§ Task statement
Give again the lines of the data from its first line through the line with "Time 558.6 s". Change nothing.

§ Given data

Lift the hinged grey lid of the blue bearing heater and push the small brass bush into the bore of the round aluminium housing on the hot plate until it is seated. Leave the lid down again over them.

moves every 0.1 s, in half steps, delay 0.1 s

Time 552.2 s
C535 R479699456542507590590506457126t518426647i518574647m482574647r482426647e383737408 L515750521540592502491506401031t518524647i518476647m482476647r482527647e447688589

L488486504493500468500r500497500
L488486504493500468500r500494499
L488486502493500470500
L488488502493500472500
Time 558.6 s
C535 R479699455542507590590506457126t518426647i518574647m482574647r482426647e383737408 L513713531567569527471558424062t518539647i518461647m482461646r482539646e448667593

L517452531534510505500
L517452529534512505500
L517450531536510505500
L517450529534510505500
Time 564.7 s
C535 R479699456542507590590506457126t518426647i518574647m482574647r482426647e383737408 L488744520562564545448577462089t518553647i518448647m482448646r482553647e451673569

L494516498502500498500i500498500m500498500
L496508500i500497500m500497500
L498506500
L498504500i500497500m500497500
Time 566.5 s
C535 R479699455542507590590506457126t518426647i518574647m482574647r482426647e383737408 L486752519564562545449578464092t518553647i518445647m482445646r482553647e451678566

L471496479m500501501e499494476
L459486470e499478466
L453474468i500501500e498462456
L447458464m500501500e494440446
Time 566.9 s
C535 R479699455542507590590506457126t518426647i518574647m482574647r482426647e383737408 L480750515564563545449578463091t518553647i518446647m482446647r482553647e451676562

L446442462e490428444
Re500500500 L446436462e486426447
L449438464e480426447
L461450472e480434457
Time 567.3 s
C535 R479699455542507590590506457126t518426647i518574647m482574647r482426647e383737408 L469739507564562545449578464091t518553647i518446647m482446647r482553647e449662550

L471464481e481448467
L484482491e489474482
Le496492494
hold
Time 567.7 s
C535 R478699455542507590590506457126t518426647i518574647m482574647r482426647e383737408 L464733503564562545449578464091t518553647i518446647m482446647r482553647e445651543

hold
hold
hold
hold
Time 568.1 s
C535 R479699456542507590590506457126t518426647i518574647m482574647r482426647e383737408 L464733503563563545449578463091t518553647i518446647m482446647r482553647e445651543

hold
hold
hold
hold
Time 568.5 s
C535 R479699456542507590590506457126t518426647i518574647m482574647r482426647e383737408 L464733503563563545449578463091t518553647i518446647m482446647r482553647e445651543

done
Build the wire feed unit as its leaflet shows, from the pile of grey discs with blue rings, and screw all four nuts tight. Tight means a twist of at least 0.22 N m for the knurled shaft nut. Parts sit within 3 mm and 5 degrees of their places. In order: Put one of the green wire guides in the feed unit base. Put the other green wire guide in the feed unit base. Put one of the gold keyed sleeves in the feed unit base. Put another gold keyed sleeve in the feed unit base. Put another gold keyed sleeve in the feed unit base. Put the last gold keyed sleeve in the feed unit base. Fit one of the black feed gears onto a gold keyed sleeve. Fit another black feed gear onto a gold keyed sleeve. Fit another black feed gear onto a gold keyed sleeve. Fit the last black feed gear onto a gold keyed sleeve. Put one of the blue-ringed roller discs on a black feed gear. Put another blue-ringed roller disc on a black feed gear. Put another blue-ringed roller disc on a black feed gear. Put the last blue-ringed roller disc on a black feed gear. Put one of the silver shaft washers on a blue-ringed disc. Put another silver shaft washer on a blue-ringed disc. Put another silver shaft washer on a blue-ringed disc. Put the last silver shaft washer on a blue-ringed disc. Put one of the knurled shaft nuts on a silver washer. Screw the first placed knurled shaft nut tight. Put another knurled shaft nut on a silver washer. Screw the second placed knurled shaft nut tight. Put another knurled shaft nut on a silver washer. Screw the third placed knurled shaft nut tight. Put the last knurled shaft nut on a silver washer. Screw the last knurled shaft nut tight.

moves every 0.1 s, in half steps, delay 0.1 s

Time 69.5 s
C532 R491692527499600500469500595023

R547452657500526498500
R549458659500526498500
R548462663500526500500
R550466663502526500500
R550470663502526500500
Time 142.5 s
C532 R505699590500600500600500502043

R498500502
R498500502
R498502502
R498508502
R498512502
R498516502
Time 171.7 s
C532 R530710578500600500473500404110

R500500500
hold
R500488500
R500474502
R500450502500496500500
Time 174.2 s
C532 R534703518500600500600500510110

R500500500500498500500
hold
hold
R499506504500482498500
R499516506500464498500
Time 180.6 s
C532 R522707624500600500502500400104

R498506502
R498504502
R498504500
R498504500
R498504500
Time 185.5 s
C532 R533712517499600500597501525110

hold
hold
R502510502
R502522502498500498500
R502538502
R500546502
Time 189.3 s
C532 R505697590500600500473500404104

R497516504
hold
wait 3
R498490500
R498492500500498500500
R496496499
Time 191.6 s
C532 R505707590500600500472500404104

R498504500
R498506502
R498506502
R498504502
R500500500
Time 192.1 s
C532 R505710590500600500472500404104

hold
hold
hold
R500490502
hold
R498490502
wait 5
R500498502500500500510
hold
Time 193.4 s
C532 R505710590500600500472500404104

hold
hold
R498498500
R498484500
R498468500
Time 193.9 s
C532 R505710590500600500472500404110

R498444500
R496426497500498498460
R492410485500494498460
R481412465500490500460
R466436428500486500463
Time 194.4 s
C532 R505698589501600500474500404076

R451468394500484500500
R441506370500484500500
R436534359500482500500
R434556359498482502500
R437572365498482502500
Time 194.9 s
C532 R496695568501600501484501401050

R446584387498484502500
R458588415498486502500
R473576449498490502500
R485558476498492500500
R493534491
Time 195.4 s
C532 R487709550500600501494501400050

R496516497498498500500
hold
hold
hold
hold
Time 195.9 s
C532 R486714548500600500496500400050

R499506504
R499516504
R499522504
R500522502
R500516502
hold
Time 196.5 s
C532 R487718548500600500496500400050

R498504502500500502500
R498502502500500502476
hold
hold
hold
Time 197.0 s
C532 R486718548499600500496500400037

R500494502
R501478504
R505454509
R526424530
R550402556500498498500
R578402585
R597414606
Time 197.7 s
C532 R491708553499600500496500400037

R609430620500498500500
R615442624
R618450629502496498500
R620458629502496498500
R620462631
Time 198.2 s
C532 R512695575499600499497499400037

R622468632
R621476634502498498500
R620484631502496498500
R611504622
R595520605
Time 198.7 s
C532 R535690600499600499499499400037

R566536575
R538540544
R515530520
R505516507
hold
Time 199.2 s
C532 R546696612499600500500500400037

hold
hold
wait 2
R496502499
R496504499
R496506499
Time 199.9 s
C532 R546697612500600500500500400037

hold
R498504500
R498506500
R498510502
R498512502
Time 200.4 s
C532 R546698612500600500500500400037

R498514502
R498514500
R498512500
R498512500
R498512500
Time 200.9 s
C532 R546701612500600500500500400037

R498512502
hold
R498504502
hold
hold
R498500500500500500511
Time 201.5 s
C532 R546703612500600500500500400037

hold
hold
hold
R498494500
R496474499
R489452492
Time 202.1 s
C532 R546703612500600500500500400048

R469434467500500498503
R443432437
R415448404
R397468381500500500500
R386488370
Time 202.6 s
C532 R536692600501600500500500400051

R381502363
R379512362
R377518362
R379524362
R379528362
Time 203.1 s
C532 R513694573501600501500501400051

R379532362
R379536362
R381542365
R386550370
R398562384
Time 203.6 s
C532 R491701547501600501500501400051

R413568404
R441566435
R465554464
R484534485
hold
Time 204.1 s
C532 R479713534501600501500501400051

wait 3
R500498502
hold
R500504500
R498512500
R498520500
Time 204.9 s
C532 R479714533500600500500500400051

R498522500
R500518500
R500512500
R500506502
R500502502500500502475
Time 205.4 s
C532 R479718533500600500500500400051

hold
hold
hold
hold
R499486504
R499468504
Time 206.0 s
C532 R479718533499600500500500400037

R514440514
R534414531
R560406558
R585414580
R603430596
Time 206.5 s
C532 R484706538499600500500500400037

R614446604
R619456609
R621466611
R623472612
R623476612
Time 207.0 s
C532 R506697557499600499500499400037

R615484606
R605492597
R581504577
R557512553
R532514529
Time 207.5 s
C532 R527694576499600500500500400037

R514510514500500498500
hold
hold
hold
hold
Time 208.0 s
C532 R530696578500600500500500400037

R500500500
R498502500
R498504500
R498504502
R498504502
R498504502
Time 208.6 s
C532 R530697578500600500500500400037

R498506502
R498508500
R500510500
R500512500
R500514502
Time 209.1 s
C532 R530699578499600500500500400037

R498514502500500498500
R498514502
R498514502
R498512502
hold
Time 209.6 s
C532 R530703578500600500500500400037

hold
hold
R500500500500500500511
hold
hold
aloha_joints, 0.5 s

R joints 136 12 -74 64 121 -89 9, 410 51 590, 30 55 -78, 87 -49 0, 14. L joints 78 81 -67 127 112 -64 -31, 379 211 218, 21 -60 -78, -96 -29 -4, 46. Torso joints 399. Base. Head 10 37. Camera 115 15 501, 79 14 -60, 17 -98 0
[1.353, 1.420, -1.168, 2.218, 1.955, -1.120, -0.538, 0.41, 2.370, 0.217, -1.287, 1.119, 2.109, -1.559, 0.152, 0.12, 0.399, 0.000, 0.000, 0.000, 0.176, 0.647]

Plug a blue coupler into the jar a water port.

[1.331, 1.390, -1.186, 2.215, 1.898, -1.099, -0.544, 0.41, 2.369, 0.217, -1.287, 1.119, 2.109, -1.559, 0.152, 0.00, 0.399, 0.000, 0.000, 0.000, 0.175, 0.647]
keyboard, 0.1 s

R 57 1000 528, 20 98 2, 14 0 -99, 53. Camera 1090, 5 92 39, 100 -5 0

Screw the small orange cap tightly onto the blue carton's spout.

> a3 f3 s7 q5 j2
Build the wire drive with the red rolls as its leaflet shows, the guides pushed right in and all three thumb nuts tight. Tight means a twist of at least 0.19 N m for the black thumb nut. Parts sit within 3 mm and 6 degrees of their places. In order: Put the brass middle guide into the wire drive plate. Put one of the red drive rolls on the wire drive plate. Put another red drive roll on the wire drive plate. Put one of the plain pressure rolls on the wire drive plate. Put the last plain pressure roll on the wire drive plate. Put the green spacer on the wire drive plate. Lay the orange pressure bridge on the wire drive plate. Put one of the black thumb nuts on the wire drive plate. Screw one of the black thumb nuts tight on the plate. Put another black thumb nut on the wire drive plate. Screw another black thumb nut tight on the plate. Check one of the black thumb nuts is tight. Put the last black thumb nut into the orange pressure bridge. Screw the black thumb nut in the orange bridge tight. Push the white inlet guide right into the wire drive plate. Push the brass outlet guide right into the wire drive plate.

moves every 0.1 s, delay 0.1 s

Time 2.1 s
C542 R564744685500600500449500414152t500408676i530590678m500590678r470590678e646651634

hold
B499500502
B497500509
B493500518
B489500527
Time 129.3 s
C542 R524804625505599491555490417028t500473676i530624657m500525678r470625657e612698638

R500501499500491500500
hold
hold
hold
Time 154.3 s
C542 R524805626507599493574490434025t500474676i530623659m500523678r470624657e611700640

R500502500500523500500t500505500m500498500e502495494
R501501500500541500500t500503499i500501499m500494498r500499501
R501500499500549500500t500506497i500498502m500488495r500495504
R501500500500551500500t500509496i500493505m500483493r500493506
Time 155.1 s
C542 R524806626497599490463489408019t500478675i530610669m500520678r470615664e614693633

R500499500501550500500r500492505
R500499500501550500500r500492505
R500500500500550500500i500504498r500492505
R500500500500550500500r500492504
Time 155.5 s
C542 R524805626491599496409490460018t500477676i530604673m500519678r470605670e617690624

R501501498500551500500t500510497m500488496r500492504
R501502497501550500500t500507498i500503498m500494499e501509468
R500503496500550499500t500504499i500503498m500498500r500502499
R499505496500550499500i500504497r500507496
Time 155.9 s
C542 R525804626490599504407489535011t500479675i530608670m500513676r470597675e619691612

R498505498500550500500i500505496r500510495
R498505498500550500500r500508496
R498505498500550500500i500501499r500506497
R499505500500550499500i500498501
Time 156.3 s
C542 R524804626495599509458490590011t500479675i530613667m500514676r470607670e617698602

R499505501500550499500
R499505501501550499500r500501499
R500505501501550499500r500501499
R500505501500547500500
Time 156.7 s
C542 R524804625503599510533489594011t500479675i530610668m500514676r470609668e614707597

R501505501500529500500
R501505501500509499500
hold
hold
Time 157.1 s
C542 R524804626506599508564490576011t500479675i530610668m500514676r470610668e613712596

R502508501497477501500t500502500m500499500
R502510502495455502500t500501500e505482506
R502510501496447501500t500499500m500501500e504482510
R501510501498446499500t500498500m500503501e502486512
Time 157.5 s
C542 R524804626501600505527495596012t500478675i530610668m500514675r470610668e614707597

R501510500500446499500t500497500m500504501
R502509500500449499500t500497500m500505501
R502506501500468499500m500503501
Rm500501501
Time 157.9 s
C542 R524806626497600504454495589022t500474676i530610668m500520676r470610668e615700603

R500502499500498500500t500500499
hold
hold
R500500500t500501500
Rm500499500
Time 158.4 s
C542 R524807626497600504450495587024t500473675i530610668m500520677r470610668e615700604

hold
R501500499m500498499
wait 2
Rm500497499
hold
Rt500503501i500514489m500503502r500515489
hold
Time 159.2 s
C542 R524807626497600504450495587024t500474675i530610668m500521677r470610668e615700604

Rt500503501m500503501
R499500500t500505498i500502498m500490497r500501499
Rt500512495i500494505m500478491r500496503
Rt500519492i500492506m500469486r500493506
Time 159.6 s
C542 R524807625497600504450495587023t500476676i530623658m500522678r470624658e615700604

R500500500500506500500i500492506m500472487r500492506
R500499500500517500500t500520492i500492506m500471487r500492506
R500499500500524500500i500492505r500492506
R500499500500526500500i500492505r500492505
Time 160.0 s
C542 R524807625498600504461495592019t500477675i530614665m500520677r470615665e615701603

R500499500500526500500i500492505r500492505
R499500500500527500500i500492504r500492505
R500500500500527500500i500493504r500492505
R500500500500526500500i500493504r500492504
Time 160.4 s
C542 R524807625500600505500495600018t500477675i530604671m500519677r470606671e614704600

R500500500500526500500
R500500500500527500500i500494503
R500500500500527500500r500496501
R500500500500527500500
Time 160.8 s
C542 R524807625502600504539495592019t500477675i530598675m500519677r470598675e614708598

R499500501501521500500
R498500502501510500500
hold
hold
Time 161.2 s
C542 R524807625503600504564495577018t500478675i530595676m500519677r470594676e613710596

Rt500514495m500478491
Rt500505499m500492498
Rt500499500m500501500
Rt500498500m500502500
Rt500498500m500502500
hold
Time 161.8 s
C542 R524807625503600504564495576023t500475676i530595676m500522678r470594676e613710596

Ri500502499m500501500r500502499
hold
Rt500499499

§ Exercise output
Lift the hinged grey lid of the blue bearing heater and push the small brass bush into the bore of the round aluminium housing on the hot plate until it is seated. Leave the lid down again over them.

moves every 0.1 s, in half steps, delay 0.1 s

Time 552.2 s
C535 R479699456542507590590506457126t518426647i518574647m482574647r482426647e383737408 L515750521540592502491506401031t518524647i518476647m482476647r482527647e447688589

L488486504493500468500r500497500
L488486504493500468500r500494499
L488486502493500470500
L488488502493500472500
Time 558.6 s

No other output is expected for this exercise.